Terrified (πτυρόμενοι)

Only here in the New Testament. Properly of the terror of a startled horse. Thus Diodorus Siculus, speaking of the chariot-horses of Darius at the battle of Issus: “Frightened (πτυρόμενοι) by reason of the multitude of the dead heaped round them, they shook off their reins” (xvii. 34). Plutarch says: “The multitude is not easy to handle so that it is safe for any one to take the reins; but it should be held sufficient, if, not being scared by sight or sound, like a shy and fickle animal, it accept mastery.”

Which is (ἥτις ἐστὶν)

Seeing that it is.

An evident token (ἔνδειξις)

Only here, Rom 3:25, Rom 3:26; 2Co 8:24. Lit., a pointing out. Used in Attic law of a writ of indictment. A demonstration or proof.
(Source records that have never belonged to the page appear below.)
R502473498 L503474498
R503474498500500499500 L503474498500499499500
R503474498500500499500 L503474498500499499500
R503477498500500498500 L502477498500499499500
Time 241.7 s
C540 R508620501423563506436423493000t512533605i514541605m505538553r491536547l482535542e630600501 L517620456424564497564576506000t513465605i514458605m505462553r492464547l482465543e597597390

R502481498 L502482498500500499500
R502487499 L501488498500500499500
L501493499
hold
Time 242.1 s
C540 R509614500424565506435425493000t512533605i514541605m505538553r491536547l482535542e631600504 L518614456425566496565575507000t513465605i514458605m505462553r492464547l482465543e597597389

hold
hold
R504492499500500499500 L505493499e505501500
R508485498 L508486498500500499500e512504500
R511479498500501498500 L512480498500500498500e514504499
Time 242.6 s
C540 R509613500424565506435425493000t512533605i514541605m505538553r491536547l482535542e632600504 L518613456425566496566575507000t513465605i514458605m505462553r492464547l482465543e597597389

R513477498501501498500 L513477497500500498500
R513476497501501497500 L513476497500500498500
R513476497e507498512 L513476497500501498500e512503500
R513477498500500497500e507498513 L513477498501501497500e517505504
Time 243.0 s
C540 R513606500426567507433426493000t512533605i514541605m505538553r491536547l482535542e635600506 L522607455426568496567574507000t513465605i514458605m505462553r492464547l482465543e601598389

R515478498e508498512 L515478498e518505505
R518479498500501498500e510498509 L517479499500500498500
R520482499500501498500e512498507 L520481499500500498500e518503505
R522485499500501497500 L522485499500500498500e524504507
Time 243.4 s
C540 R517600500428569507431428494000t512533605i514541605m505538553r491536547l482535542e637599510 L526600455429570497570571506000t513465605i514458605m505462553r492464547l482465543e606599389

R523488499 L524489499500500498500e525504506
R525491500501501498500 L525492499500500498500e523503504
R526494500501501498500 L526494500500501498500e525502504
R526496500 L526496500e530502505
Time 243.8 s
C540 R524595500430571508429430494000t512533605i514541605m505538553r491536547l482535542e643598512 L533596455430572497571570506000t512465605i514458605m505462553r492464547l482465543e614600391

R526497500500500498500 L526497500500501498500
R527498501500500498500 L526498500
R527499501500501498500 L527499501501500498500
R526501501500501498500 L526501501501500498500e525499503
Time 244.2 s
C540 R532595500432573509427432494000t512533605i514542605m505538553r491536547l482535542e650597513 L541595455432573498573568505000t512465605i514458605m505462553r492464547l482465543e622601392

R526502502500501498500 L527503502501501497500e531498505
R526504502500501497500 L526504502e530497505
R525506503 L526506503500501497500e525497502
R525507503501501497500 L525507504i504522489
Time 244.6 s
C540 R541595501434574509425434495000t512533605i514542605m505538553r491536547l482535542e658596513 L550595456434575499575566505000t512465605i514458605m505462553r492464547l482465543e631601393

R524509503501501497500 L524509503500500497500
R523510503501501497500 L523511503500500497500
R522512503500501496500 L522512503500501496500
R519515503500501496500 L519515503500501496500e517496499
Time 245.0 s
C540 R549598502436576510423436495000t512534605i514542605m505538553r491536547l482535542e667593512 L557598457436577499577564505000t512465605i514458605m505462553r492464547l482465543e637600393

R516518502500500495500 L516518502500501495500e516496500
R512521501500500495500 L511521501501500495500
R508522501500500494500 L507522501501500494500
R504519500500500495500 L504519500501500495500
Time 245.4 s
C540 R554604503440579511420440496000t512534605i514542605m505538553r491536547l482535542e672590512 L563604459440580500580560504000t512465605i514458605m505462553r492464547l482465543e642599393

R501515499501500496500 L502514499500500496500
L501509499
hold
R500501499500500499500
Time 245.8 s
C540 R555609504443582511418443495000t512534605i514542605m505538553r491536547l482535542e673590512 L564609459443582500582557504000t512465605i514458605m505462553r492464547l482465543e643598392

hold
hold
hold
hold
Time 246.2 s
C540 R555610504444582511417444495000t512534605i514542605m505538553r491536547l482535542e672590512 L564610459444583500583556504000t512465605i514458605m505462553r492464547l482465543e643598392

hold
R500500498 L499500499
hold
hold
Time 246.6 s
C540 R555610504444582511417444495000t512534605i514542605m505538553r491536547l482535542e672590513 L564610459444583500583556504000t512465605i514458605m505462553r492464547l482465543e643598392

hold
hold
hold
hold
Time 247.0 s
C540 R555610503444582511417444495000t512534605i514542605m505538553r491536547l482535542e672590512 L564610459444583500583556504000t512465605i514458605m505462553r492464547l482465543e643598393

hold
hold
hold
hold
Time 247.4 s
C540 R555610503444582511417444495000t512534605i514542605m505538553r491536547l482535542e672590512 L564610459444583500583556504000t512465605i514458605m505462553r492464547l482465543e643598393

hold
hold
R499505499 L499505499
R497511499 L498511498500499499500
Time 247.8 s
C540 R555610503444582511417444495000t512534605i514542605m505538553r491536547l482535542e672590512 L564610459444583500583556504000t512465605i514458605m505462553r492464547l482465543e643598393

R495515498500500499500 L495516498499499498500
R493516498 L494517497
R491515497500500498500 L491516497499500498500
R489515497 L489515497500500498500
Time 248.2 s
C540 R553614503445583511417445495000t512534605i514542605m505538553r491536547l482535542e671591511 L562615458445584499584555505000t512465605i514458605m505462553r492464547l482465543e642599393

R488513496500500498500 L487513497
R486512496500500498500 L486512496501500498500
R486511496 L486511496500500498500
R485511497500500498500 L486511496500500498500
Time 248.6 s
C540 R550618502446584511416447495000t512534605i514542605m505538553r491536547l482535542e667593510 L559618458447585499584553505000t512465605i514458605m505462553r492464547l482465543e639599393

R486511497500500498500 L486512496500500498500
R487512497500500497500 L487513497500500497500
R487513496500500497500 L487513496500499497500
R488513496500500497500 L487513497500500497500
To you of salvation (ὑμῖν)

Read ὑμῶν of you. Rev., of your salvation.

And that of God

Rev., from God (ἀπό). Lightfoot finds here an allusion, in accord with striving together, to the sign of life or death given by the populace in the amphitheater when a gladiator was vanquished, by turning the thumbs up or down. “The christian gladiator does not anxiously await the signal of life or death from the fickle crowd. The great Director of the contest Himself has given him a sure token of deliverance.”